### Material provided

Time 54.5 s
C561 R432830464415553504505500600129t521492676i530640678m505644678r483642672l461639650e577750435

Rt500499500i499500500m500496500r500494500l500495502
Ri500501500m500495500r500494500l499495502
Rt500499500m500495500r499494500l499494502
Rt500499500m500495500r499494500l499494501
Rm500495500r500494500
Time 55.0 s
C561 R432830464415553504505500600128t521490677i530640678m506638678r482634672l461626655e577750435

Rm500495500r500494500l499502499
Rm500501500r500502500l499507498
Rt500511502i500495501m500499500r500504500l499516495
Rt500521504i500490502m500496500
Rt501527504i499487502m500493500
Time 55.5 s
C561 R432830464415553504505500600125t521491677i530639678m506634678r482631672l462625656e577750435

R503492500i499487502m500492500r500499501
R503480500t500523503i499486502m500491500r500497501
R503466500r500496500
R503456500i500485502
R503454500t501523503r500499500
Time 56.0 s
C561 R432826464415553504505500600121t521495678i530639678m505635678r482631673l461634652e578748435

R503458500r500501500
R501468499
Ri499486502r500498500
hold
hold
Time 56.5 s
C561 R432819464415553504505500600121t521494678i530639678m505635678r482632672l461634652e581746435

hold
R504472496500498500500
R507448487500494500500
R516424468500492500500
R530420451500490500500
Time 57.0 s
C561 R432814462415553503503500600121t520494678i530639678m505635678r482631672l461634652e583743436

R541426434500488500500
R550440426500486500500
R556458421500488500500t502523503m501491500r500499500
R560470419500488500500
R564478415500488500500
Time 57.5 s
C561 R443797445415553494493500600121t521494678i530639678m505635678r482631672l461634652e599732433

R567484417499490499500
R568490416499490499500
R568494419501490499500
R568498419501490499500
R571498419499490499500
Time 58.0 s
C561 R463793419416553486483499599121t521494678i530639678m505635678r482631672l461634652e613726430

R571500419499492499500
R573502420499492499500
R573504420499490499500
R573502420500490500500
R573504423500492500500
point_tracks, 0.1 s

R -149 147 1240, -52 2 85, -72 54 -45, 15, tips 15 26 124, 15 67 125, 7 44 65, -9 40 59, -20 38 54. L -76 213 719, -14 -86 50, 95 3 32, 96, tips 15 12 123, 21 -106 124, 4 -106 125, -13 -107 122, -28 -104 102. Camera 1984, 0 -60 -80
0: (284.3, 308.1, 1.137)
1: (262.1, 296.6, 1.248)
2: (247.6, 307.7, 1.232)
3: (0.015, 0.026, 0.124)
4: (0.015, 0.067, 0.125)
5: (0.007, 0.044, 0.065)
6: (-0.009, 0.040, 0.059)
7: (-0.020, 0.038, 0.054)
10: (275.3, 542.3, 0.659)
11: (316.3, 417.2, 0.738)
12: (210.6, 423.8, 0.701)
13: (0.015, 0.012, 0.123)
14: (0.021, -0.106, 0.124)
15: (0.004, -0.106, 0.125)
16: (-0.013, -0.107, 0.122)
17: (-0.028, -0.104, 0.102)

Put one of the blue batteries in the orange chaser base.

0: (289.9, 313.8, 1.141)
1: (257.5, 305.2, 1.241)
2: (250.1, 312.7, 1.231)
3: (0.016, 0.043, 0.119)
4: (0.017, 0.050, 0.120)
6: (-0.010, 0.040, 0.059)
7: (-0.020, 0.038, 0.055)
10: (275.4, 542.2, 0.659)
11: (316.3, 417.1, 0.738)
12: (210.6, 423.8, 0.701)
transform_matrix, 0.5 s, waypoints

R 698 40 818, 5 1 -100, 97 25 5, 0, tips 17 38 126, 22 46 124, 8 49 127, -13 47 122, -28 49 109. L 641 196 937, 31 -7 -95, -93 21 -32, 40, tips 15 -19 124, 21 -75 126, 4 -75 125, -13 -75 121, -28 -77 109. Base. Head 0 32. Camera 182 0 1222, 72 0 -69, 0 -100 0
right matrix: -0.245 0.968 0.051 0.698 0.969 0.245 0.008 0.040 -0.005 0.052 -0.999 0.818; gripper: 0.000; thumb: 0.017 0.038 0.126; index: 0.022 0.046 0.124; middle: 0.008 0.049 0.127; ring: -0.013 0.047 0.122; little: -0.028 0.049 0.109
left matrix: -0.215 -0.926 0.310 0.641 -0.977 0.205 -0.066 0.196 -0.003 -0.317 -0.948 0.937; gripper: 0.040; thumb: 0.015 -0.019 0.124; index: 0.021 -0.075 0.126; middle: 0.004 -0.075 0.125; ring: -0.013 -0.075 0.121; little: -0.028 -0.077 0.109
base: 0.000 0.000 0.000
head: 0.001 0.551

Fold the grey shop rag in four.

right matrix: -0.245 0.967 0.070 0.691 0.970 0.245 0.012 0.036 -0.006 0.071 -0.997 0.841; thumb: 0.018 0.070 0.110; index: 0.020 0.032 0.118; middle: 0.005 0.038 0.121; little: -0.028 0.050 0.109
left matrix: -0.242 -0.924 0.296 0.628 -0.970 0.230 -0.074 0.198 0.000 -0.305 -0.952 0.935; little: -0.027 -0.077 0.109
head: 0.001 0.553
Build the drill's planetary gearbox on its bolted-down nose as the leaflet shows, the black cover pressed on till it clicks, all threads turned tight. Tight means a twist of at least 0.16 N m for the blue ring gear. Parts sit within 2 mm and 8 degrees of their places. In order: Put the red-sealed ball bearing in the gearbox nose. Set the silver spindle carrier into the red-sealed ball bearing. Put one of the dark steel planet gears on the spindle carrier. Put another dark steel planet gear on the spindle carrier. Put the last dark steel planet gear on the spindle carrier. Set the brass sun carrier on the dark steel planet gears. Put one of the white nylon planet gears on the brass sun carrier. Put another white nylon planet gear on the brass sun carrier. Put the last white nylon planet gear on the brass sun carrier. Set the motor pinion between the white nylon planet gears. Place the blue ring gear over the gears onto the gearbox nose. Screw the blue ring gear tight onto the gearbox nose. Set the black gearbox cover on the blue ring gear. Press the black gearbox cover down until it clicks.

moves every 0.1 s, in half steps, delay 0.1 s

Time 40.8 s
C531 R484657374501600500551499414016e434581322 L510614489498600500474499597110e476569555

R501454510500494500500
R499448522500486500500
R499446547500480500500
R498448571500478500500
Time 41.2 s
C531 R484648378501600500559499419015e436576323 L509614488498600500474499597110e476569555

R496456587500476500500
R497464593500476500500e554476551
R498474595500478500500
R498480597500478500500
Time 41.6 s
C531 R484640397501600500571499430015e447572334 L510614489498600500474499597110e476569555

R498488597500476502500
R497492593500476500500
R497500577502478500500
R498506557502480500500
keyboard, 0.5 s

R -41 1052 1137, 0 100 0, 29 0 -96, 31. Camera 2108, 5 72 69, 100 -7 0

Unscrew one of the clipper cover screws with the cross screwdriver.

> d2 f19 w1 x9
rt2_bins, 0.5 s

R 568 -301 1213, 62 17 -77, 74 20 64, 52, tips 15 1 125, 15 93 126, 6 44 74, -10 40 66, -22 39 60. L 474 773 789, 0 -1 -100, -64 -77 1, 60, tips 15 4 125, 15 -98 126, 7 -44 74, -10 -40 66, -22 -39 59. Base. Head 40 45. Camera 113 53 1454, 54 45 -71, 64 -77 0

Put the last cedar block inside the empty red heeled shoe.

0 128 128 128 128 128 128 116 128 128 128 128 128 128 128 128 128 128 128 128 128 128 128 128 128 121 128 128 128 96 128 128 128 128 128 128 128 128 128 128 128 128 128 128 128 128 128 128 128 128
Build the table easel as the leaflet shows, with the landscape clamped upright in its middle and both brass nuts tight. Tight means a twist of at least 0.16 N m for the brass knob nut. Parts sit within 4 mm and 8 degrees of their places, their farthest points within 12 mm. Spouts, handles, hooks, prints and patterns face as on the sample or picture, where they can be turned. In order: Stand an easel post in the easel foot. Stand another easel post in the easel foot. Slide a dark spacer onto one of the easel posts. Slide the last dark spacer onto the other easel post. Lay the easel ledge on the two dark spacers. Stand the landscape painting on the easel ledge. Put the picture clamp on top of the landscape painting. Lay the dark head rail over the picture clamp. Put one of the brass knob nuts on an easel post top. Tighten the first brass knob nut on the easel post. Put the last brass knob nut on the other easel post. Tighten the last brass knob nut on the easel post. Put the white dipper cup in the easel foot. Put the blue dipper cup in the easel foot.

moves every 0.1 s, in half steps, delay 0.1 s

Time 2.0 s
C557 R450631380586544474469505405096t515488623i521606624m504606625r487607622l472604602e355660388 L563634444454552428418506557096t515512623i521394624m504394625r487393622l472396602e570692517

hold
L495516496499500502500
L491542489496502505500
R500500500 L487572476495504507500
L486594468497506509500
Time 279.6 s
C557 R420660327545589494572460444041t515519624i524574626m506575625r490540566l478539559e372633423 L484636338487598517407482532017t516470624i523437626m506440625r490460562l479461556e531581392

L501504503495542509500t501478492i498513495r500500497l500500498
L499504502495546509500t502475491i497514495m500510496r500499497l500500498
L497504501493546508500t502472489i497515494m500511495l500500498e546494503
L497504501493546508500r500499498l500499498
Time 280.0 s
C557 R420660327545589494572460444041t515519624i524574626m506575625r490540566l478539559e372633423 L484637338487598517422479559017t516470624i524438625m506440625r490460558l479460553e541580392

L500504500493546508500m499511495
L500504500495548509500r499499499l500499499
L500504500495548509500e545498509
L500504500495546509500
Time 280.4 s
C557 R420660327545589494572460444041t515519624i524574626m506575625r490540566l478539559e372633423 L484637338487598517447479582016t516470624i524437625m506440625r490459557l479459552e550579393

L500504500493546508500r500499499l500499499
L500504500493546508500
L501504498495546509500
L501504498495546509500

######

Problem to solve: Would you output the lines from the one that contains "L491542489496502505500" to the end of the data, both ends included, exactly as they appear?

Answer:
L491542489496502505500
R500500500 L487572476495504507500
L486594468497506509500
Time 279.6 s
C557 R420660327545589494572460444041t515519624i524574626m506575625r490540566l478539559e372633423 L484636338487598517407482532017t516470624i523437626m506440625r490460562l479461556e531581392

L501504503495542509500t501478492i498513495r500500497l500500498
L499504502495546509500t502475491i497514495m500510496r500499497l500500498
L497504501493546508500t502472489i497515494m500511495l500500498e546494503
L497504501493546508500r500499498l500499498
Time 280.0 s
C557 R420660327545589494572460444041t515519624i524574626m506575625r490540566l478539559e372633423 L484637338487598517422479559017t516470624i524438625m506440625r490460558l479460553e541580392

L500504500493546508500m499511495
L500504500495548509500r499499499l500499499
L500504500495548509500e545498509
L500504500495546509500
Time 280.4 s
C557 R420660327545589494572460444041t515519624i524574626m506575625r490540566l478539559e372633423 L484637338487598517447479582016t516470624i524437625m506440625r490459557l479459552e550579393

L500504500493546508500r500499499l500499499
L500504500493546508500
L501504498495546509500
L501504498495546509500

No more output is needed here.